While we go from February into March celebrating Black History and Women’s History with stories of trials and accomplishments among disenfranchised communities, the frustrating reality is that change, especially in historically white and male dominated industries is all too slow.
Even as Big Tech continues to see record growth despite the economic impact of the global pandemic, the benefits of new opportunities are not being distributed equitably as still only about 28% of the tech labor force is represented by women, and many major tech firms report that only 5-8% of their employees are Black, Indigenous, and People of Color.
Some companies are starting to admit that the so-called “talent pipeline issue” could be a symptom of their own unconscious biases that impact every step of their recruitment practices. But admitting that there’s a problem is only the first step.

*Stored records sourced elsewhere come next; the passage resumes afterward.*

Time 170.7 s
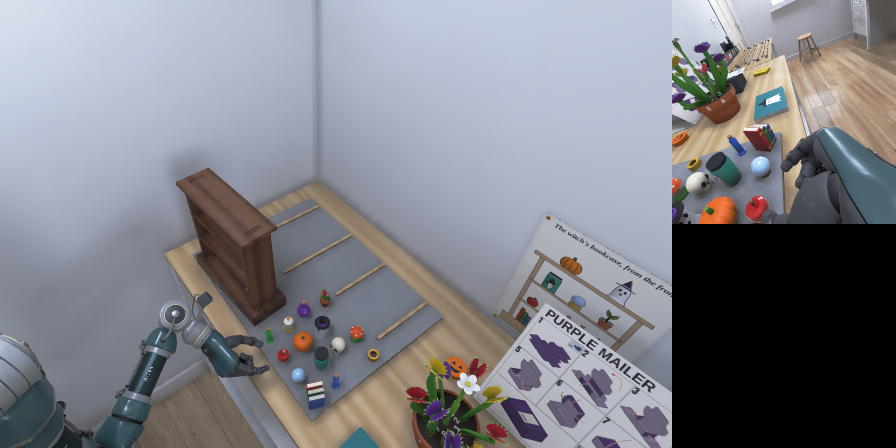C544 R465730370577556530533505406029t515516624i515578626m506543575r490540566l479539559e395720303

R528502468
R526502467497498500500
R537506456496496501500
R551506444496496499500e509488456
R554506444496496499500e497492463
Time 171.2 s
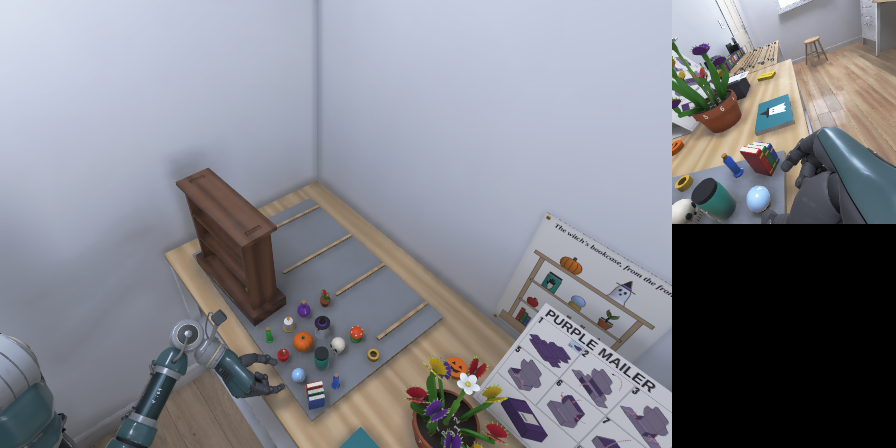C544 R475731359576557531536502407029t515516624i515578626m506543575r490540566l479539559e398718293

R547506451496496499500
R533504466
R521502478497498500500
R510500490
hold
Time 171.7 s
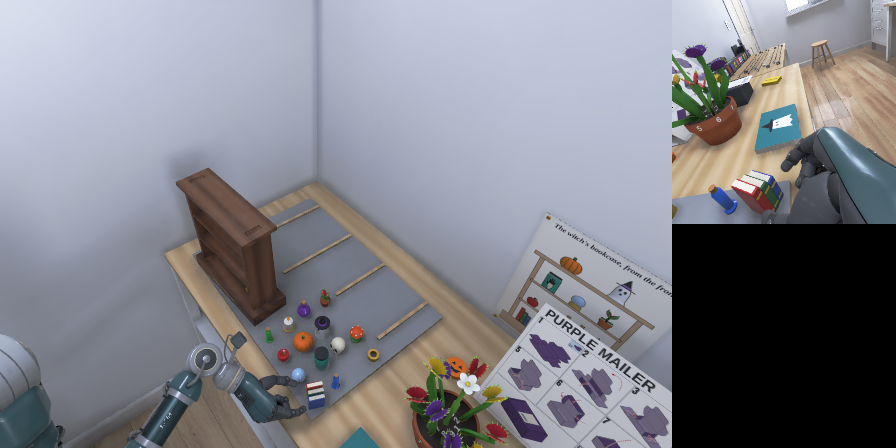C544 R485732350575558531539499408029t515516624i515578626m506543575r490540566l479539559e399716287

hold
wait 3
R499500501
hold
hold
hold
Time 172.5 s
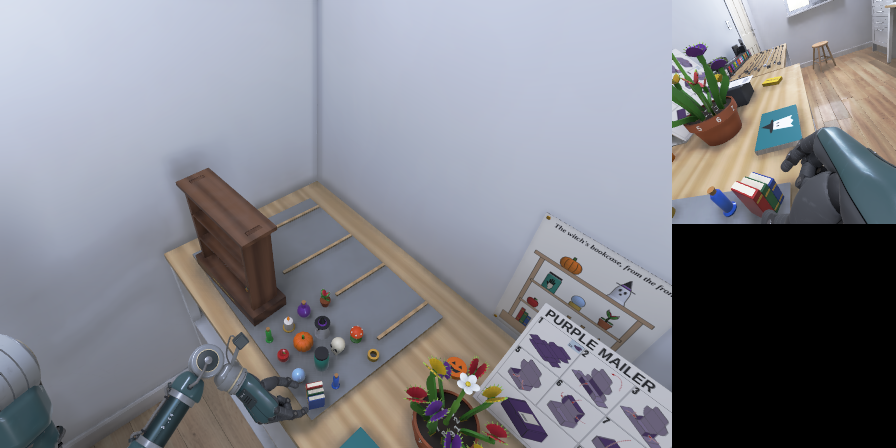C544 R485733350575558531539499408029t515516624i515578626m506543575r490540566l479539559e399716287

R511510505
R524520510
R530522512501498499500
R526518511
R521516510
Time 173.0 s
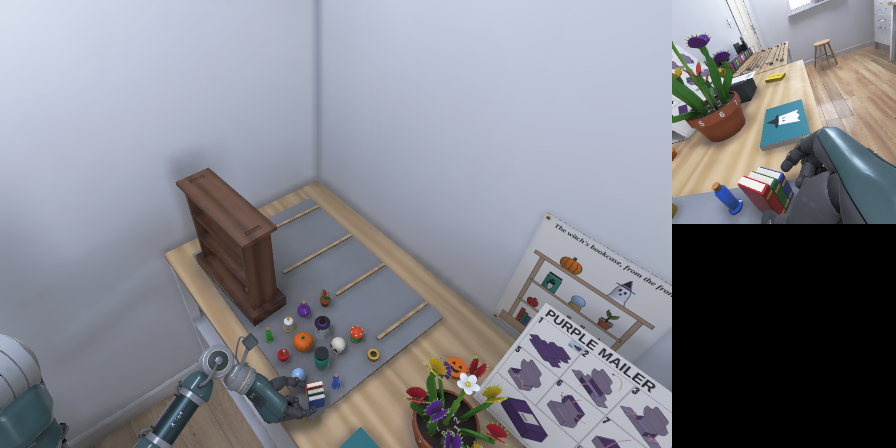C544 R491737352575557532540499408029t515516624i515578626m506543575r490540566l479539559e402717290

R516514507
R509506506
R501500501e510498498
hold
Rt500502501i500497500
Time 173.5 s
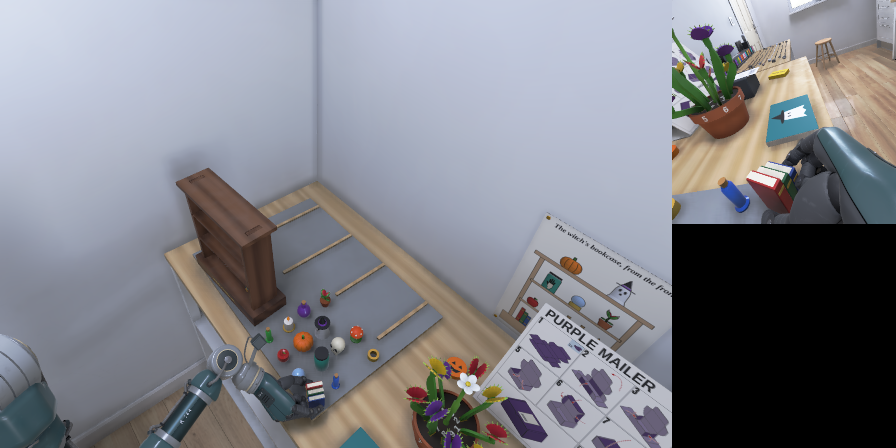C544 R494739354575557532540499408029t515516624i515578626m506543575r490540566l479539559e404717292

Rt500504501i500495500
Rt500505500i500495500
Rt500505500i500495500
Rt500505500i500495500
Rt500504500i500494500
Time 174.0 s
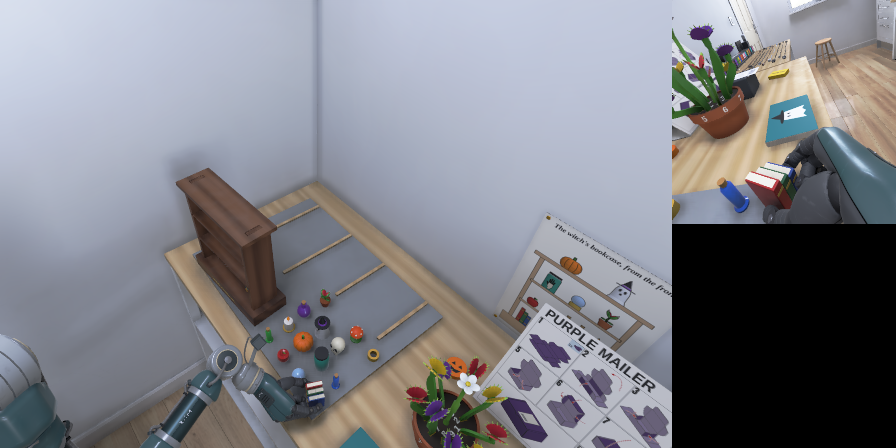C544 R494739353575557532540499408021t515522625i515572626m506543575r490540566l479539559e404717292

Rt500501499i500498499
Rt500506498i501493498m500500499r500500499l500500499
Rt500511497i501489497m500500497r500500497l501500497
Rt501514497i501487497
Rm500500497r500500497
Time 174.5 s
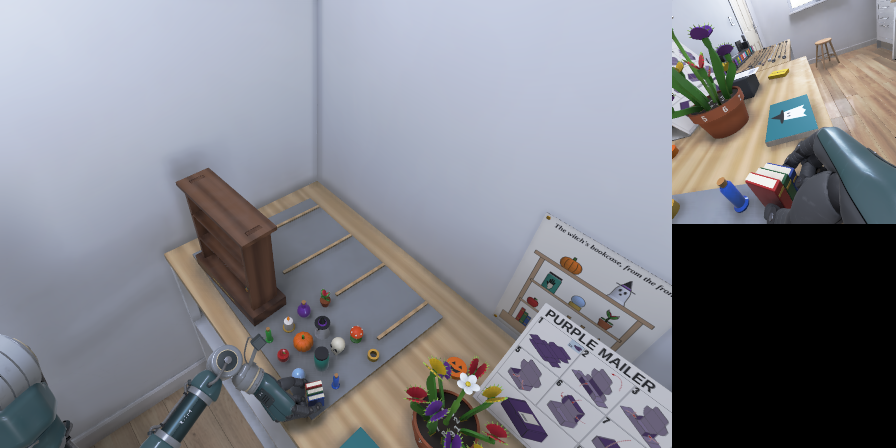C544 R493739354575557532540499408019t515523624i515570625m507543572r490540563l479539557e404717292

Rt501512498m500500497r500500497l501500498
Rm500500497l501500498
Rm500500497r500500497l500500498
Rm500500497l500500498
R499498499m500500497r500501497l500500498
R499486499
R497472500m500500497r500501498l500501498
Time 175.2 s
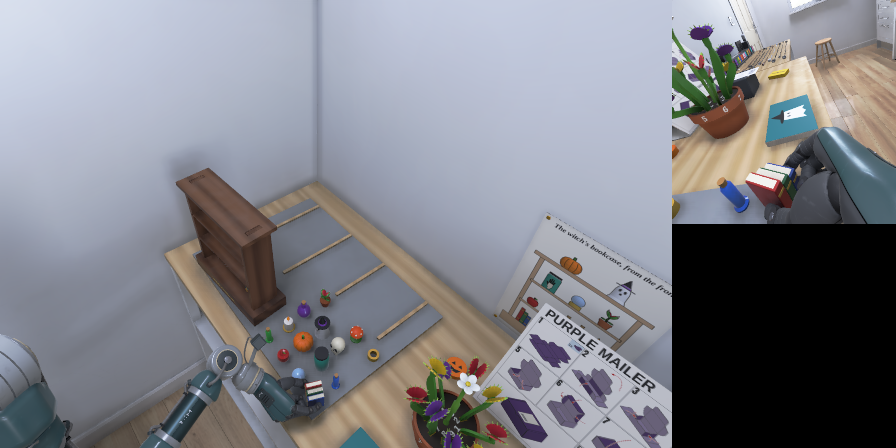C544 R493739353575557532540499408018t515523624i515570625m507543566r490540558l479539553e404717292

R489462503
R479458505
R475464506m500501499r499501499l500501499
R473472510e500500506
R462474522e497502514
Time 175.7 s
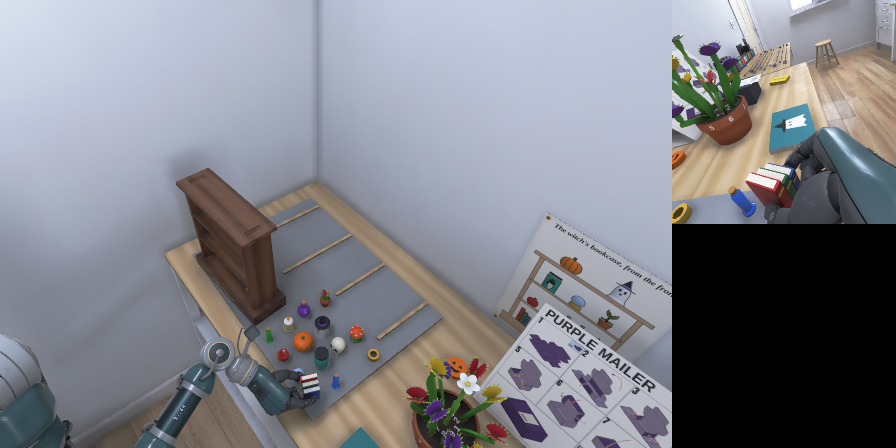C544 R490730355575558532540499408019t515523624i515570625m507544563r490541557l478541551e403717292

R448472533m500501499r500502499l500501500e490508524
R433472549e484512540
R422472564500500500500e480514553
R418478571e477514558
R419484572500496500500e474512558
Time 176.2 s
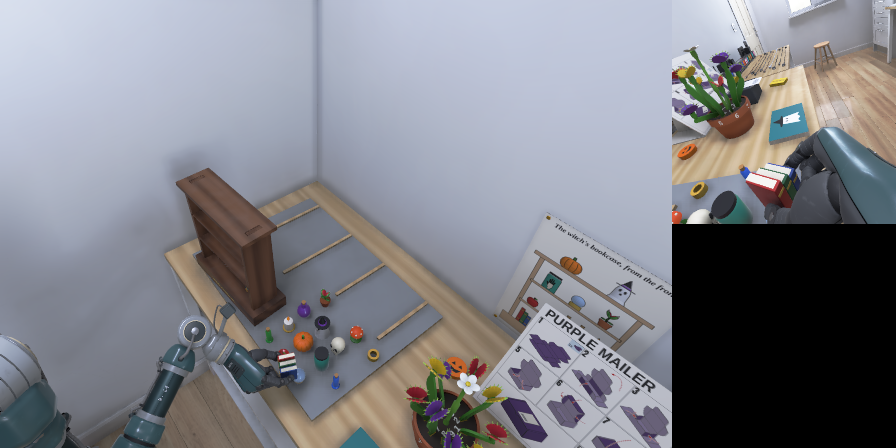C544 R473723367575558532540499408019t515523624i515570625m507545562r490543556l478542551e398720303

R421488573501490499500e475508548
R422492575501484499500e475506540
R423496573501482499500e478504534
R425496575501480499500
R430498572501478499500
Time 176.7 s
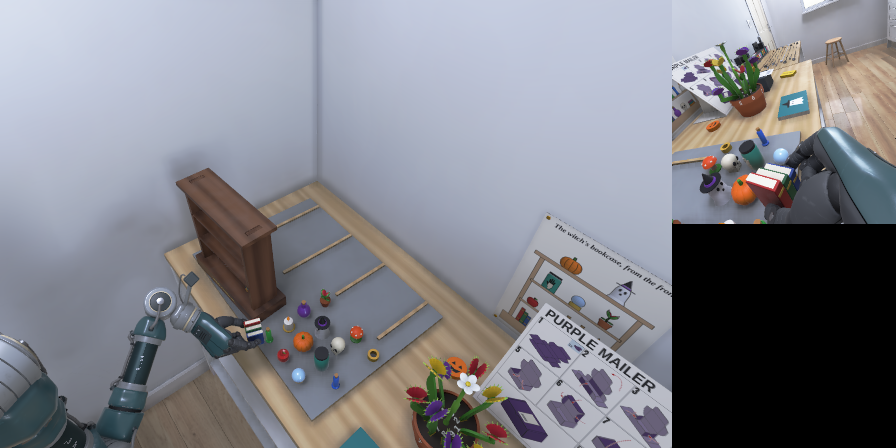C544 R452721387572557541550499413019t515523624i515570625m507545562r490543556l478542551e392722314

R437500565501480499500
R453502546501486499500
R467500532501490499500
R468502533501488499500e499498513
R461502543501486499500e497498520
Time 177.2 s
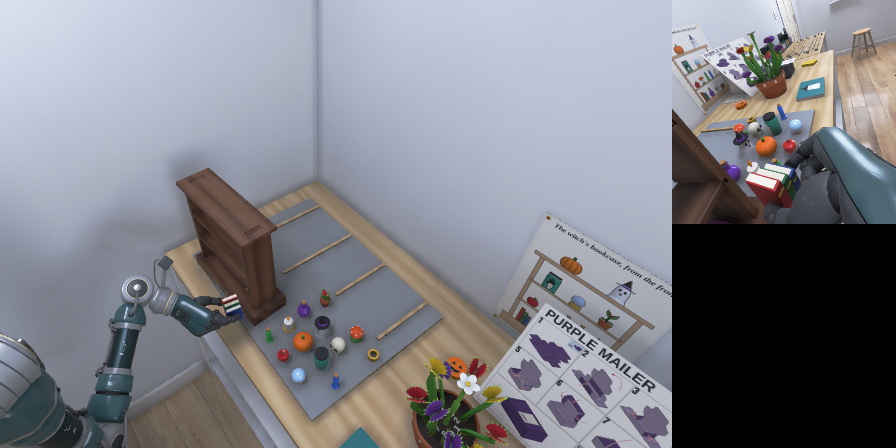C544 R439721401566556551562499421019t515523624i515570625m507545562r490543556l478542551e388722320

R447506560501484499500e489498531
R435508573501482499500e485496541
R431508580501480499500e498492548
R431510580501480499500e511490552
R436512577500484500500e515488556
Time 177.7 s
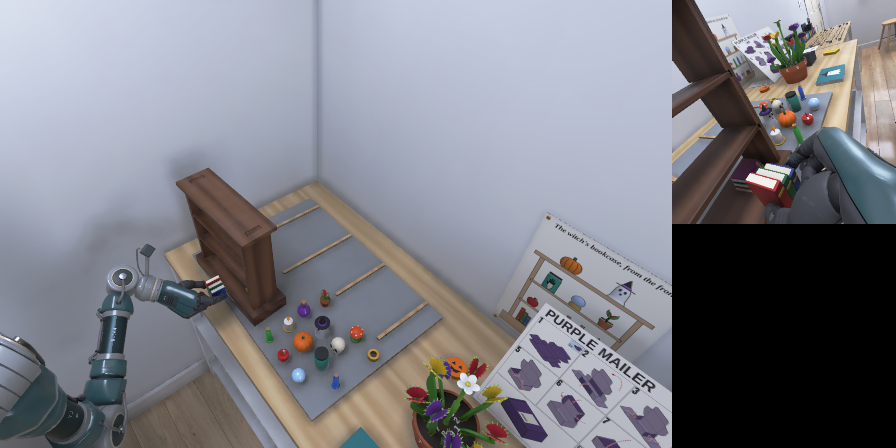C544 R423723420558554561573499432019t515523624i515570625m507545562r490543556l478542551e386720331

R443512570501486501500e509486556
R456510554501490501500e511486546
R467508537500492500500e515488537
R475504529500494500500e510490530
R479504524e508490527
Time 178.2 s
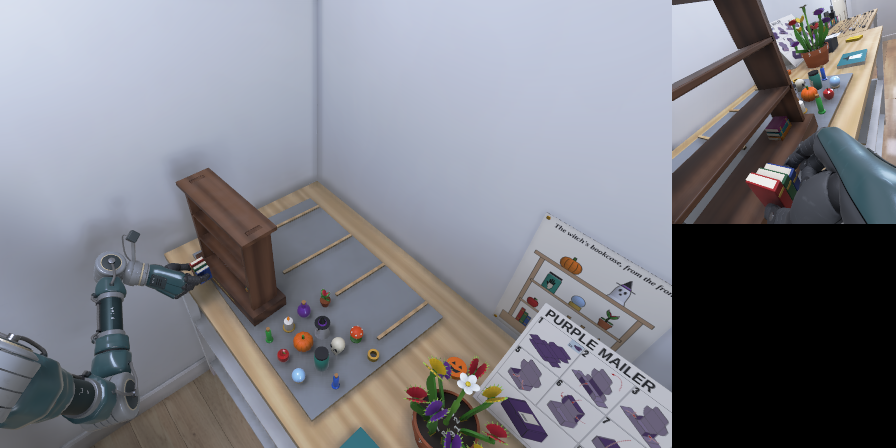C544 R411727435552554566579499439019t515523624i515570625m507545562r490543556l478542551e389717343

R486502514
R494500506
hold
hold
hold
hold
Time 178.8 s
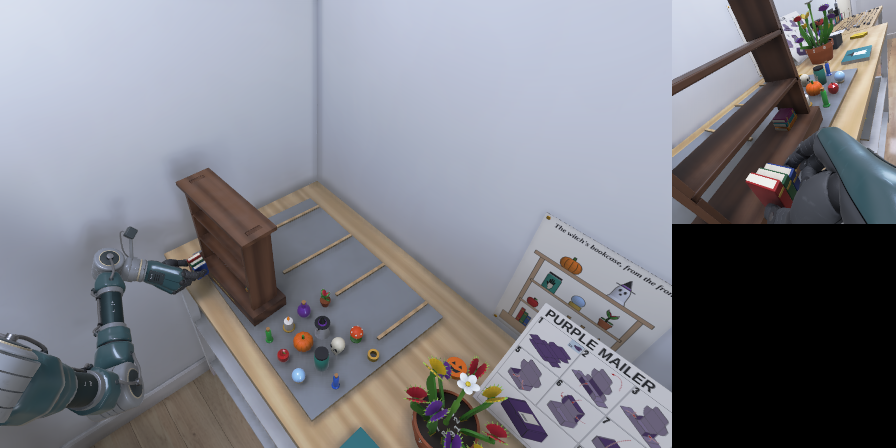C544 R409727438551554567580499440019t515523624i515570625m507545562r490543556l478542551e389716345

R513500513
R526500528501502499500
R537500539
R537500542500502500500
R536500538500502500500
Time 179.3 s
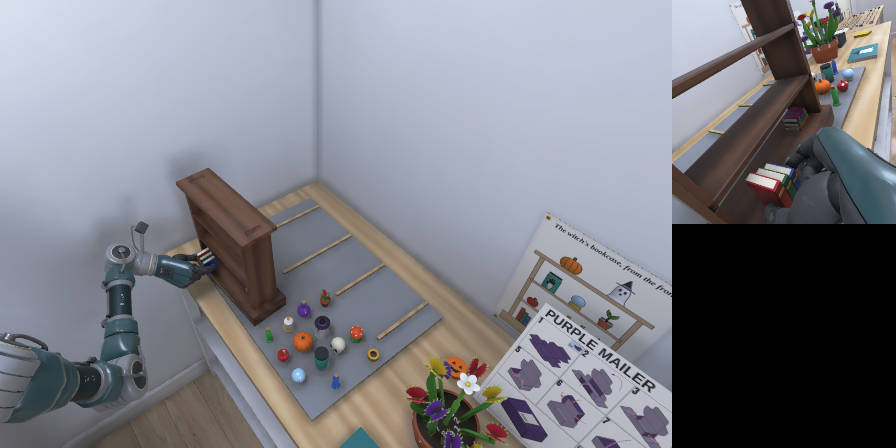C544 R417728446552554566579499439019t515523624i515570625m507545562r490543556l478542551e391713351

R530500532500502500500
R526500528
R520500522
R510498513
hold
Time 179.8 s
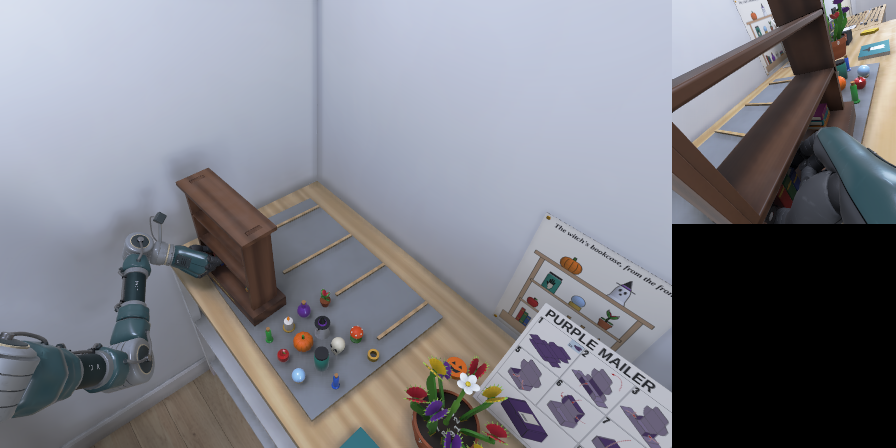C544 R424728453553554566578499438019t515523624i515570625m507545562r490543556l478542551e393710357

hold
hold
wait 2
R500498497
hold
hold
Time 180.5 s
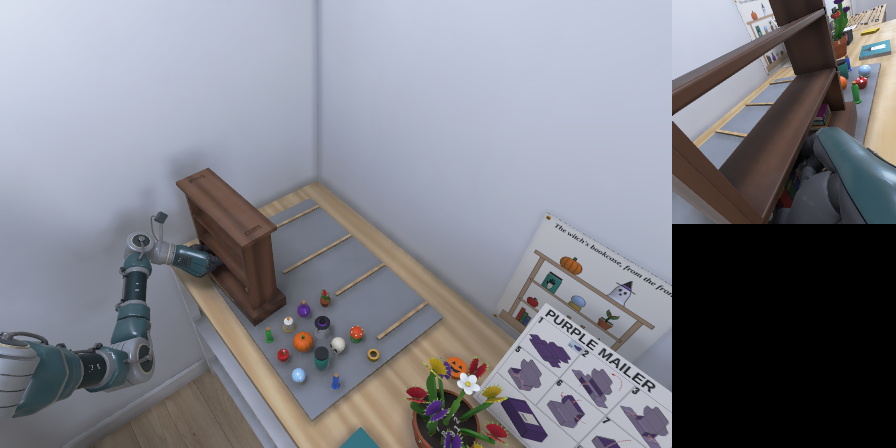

Much more work needs to be done by both employers and educational institutions to get at the root of the systemic problems that create barriers to access and pathways into tech jobs for underrepresented talent.
In the past few years, some organizations have begun to address the root problems by directly improving access through network building, education, and training. Here are 4 companies that offer Full and Partial scholarships to help create an advantage for groups that otherwise may be unfairly overlooked.
School16, a part-time, online career development program for people interested in non-technical roles in tech like Marketing, Product Management, Operations and Sales, is offering 3 full scholarships and dozens of partial scholarships for any qualified applicant who identifies as a member of a community that is underrepresented in technology. Classes are taught by tech leaders currently in these coveted roles to help students build their network, and receive direct access to career mentorship.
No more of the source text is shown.